In June of 1684, the MBC as an overseas company ceased to exist. Following the revocation of its charter, its theocratic governance collapsed. For the MBC, the key to its success as well as the cause of its failure was the combination of its corporate charter and its theocratic governance. Despite often being isolated from many histories of England’s other companies during the seventeenth century, the MBC and its members were an influential part in a connected history of overseas trading corporations and the development of English religious governance abroad. The MBC, unlikethe EIC and LC, illustrates another aspect of the governmental flexibility of corporation, which allowed members to establish rigid authoritarian structures. The purpose of the theocratic government that the members of the MBC formed was like any of England’s seventeenth-century overseas companies. Its priority was to police the behaviour of its members to ensure they represented the model of society that the company wished to represent. Unlike its eastern counterparts, for the MBC this meant the strict formation of a unified religious society, with no room for doctrinal difference, and extinguishing any signs of contrary belief at the first opportunity. Following the Restoration, this behaviour was increasingly at odds with the Crown’s plans for English expansion in the Atlantic. Yet, the very corporate flexibility that had provided the MBC with the framework to establish theocratic governance in New England would end up being its undoing. Its government had become progressively more rigid; its attempts to police the behaviour of those in its jurisdiction had become increasingly arbitrary. On top of this, company leaders were unwilling to compromise in the face of growing criticism of its government, justifying their government as a right granted to them by their corporate charter. By 1686, they had left English authorities with no option but to end their experiment, revoking their corporate charter and thereby abolishing their theocratic governance.

Conclusion

From its origins as a joint-stock overseas company, the MBC evolved into a corporate body that governed in its overseas territory like a state. It legislated, elected and governed a body of people that embraced the narrow theology of its members. Its leaders declared war and annexed land from their English and Native American neighbours. Proselytising expansion became a tool of the MBC’s theocratic government that connected its senior figures’ interests in advancing religion alongside their own political and trading interests over English and Native American peoples. For the MBC’s leaders and members, it was not enough for their corporate theocratic government to be an example of godly rule; they actively sought to export it through both example and expansion.

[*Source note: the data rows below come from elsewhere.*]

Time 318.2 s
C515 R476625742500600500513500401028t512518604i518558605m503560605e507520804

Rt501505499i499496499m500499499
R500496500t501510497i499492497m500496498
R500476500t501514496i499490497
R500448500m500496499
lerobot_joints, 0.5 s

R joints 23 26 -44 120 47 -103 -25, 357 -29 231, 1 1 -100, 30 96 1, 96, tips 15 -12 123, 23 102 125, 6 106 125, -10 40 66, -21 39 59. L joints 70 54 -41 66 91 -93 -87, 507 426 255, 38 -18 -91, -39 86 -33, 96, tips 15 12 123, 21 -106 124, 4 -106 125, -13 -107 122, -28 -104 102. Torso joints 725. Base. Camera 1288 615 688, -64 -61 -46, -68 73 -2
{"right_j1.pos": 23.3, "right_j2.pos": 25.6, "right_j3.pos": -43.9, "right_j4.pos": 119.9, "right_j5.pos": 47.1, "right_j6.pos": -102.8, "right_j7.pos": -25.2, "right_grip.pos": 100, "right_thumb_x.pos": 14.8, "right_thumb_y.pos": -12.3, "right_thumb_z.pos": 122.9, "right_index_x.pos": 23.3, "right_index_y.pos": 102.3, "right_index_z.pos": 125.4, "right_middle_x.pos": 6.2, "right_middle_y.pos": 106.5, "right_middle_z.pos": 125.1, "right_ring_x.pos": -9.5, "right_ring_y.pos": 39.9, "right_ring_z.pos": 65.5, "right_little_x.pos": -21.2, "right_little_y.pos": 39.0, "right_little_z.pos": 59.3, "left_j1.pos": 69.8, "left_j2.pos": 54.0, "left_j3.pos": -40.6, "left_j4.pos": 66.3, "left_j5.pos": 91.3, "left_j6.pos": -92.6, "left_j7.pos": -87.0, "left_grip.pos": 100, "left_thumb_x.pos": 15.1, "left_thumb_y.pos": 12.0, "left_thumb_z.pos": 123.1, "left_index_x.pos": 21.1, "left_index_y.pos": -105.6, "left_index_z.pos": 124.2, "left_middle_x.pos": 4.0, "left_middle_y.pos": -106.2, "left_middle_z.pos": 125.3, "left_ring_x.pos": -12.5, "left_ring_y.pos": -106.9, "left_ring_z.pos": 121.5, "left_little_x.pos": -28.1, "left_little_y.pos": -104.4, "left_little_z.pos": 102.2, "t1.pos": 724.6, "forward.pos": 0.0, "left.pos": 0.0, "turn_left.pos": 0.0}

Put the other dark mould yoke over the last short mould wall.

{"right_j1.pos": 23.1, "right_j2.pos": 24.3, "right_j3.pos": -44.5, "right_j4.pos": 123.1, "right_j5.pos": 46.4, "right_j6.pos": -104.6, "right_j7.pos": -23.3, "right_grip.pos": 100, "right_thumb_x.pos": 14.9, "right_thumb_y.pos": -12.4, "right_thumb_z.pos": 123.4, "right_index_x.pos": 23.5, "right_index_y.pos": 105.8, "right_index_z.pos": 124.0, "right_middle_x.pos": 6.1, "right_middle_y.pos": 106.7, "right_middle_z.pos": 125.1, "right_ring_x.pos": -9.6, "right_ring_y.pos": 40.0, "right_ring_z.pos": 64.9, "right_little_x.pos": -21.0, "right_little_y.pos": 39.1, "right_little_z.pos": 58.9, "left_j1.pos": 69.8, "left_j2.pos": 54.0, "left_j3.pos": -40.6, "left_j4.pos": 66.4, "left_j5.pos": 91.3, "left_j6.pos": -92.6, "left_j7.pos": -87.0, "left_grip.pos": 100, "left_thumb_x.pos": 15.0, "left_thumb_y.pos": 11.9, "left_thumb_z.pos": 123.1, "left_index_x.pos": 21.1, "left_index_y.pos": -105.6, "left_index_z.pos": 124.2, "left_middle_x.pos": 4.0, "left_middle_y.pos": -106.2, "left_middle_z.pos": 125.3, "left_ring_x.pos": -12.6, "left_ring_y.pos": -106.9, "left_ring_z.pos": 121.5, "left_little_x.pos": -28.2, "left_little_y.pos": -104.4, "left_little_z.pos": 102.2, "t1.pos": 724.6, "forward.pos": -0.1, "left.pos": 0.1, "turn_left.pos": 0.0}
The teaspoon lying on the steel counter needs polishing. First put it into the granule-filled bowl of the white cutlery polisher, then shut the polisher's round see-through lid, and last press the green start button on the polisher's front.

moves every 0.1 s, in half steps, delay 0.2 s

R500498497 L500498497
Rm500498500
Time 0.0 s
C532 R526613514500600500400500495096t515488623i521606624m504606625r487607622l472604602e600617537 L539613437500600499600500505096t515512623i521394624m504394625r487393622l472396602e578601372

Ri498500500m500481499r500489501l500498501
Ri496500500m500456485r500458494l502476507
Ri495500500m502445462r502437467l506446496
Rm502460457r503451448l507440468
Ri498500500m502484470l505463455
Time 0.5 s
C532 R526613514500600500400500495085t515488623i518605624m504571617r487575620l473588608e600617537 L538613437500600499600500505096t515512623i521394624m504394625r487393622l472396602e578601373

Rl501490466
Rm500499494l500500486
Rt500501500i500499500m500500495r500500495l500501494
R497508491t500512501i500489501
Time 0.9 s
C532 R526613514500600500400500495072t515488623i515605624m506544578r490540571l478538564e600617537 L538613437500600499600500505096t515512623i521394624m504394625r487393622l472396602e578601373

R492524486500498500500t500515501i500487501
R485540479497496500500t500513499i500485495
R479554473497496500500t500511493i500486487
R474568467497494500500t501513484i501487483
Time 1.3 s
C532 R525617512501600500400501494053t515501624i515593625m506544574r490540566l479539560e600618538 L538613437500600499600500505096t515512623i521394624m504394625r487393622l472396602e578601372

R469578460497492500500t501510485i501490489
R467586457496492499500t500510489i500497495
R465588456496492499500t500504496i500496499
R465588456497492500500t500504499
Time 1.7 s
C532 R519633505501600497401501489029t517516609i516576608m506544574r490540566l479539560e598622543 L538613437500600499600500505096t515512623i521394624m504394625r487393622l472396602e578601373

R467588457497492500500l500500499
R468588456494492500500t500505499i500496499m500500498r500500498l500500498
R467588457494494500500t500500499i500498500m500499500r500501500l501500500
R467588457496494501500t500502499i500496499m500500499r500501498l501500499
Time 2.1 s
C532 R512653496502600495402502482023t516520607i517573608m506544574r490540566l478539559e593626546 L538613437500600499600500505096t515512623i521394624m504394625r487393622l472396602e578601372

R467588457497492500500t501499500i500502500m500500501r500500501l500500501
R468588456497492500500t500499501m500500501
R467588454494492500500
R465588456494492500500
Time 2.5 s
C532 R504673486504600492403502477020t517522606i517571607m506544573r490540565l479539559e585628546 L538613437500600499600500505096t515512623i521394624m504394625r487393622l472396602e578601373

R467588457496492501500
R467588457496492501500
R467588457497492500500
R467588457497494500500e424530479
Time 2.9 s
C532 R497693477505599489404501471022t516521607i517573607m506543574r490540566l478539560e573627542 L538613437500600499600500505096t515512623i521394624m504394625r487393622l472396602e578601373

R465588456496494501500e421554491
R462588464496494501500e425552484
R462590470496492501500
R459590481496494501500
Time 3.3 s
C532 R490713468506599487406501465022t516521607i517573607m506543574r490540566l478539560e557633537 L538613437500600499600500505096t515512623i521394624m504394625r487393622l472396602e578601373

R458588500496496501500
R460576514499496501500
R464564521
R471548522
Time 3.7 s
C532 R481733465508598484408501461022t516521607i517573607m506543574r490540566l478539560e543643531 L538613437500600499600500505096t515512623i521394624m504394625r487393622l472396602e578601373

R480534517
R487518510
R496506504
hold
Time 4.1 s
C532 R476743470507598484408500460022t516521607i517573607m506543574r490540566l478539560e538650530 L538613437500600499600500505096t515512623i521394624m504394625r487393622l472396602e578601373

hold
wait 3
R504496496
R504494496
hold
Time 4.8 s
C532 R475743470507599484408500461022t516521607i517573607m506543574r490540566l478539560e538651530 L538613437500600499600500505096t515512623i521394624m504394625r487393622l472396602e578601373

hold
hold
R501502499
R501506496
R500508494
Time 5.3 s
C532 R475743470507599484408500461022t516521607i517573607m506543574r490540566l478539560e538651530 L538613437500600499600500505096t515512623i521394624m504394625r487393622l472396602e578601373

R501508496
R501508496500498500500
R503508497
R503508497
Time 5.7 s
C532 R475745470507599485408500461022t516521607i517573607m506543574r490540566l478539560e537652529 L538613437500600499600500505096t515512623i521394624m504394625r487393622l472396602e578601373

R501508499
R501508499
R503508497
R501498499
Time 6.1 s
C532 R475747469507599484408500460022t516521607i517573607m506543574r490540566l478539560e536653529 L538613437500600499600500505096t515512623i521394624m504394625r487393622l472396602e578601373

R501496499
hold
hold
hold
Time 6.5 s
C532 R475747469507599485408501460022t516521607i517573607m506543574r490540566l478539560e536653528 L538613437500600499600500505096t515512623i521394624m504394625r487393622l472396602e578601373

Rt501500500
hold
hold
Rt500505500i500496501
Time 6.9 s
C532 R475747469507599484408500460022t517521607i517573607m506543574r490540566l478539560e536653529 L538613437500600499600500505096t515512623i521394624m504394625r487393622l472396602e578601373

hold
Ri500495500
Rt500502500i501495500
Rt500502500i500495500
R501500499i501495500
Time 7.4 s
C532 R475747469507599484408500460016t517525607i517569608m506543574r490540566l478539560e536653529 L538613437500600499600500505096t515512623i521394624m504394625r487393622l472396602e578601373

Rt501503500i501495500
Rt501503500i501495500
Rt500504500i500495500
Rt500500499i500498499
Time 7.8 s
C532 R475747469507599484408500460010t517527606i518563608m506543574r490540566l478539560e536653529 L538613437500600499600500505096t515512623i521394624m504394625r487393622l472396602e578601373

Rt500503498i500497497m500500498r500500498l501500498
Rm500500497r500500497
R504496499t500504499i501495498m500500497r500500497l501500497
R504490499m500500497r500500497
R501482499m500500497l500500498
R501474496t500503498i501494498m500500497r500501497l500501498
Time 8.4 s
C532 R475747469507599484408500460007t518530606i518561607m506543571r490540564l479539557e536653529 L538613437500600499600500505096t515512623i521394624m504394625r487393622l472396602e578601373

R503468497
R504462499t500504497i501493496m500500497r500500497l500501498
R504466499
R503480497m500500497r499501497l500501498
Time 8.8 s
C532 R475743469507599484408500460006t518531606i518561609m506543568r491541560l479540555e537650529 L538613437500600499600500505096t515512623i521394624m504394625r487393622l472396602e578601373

The MBC’s theocratic governance illustrated the extremities of inclusivity and exclusivity of England’s seventeenth-century companies. Unlike the ecumenical governance that developed in the EIC over this period, the MBC manifested a corporate zeal to incorporate and exclude people from its unitary theocratic governance. Alongside this zeal, it was the MBC’s obsession with policing the behaviour of all people that would lead to the company’s downfall. The establishment of the NEC marked a shift in corporate attitudes to the role of religion in English corporate government abroad that would gradually take place across the remainder of the century, removing its responsibility from overseas trading companies and placing it into the hands of specifically designed evangelical corporations. In the next chapter highlights how the EIC, unlike the MBC, developed a model of religious governance that was based not on religious exclusivity but, to a certain extent, inclusivity in the religious and political regulation of behaviour of multiple peoples of varying faiths.